I think "because I want the ligatures the font provides, and I don't
care to work out in advance which ones those are" is a pretty good
reason.
^ permalink raw reply [flat|nested] 145+ messages in thread
* Re: Ligatures (was: Unify the Platforms: Cairo+FreeType+Harfbuzz Everywhere (except TTY))
2020-05-22 9:25 ` Pip Cet
@ 2020-05-22 11:23 ` Eli Zaretskii
2020-05-22 12:52 ` Pip Cet
0 siblings, 1 reply; 145+ messages in thread
From: Eli Zaretskii @ 2020-05-22 11:23 UTC (permalink / raw)
To: Pip Cet; +Cc: cpitclaudel, alan, emacs-devel
> From: Pip Cet <pipcet@gmail.com>
> Date: Fri, 22 May 2020 09:25:31 +0000
> Cc: cpitclaudel@gmail.com, alan@idiocy.org, emacs-devel@gnu.org
>
> > > should work, but it has weird side effects that I'm pretty sure aren't
> > > intended (paren highlighting is broken, for example).
> >
> > This is not the right way.
>
> What is the right way, then? I want all ligatures my font supports.
You can request all the ligatures that _can_ be supported; those which
aren't available in the font you use will not be ligated (if you use
font-shape-gstring in the composition-function-table slot).
Or you can request only those ligatures that make sense for the
particular use case. For example, when displaying program source code
you'd probably want the various symbols, like -> etc., to produce
ligatures, but you most probably won't want "ffi" in a variable name
to produce a ligature.
Or you can provide your own function to use in the
composition-function-table, and that function can do more complex
stuff, like refuse to ligate under some complicated conditions.

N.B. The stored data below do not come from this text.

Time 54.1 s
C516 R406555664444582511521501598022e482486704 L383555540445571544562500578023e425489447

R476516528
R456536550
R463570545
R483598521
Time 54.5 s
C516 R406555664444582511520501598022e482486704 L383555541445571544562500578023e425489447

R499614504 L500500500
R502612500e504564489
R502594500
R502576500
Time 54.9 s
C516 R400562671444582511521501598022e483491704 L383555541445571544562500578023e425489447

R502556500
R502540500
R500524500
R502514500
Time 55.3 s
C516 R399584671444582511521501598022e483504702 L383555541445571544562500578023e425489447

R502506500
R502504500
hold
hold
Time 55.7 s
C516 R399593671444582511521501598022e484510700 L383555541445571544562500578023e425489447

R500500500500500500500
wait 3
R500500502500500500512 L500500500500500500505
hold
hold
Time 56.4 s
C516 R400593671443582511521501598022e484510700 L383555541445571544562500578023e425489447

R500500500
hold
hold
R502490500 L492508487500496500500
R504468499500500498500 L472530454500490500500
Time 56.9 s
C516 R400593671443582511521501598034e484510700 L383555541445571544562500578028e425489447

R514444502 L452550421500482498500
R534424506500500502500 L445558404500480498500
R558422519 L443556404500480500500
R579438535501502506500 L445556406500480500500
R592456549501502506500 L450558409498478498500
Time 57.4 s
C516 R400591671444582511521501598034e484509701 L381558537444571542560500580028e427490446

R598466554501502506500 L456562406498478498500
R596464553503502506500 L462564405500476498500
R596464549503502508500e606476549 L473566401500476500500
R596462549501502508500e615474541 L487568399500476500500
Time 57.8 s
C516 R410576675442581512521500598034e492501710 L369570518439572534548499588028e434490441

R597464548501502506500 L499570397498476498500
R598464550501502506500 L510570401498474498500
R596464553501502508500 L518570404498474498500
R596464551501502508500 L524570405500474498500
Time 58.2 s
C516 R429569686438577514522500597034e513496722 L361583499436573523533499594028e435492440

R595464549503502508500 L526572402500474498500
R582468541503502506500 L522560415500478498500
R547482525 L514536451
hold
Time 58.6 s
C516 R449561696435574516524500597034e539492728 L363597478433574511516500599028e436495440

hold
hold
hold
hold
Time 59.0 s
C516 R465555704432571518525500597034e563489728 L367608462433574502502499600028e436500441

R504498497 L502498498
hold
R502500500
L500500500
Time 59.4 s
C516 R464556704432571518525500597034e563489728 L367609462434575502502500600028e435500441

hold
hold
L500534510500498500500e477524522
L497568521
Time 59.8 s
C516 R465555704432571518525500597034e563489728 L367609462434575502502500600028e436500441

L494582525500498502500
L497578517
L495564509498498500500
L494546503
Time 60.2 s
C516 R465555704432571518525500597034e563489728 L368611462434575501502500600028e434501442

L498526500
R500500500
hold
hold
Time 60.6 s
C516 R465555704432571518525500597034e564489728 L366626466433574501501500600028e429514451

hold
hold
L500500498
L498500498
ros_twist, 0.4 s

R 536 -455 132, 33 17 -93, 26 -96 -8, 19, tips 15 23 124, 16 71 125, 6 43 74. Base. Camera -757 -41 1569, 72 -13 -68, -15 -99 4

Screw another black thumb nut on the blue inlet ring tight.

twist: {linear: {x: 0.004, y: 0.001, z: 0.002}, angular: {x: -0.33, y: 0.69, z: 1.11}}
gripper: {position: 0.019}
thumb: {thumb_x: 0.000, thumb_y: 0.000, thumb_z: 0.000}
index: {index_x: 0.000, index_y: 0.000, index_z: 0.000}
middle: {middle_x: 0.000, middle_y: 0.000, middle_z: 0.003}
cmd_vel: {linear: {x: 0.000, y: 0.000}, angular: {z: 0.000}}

Therefore, I think letting Lisp programs (and thus users) control what
gets composed into ligatures and what doesn't is an important feature
to have. We should develop it more, because currently it lacks some
features we'd need for better ligature support (see the TODO item
about that), but I think the basic design is valid. At least I didn't
yet see any evidence that it isn't valid; perhaps when we develop it
more and/or start using it more, we will find some problems, but I
don't see them yet.
> Also, even if it is the wrong thing to do, why does it break seemingly
> unrelated things?
I don't know. Can you show how to reproduce that in the current
codebase on master? Then I'll look into it.
> > (set-char-table-range
> > composition-function-table '(?f . ?f)
> > (list (vector "ffi" 0 'compose-gstring-for-graphic)))
>
> > This shows how to do this only for the "ffi" ligature, but I think it
> > makes the idea clear.
>
> I'm afraid it doesn't, to me.
Doesn't make the idea clear or doesn't produce the ligature? If the
latter, then I'm puzzled, because it did work for me with a font that
has the ffi ligature. If the former, please ask more questions and I
will try to explain as best I can.
^ permalink raw reply [flat|nested] 145+ messages in thread
* Re: Ligatures (was: Unify the Platforms: Cairo+FreeType+Harfbuzz Everywhere (except TTY))
2020-05-22 9:34 ` Pip Cet
@ 2020-05-22 11:33 ` Eli Zaretskii
0 siblings, 0 replies; 145+ messages in thread
From: Eli Zaretskii @ 2020-05-22 11:33 UTC (permalink / raw)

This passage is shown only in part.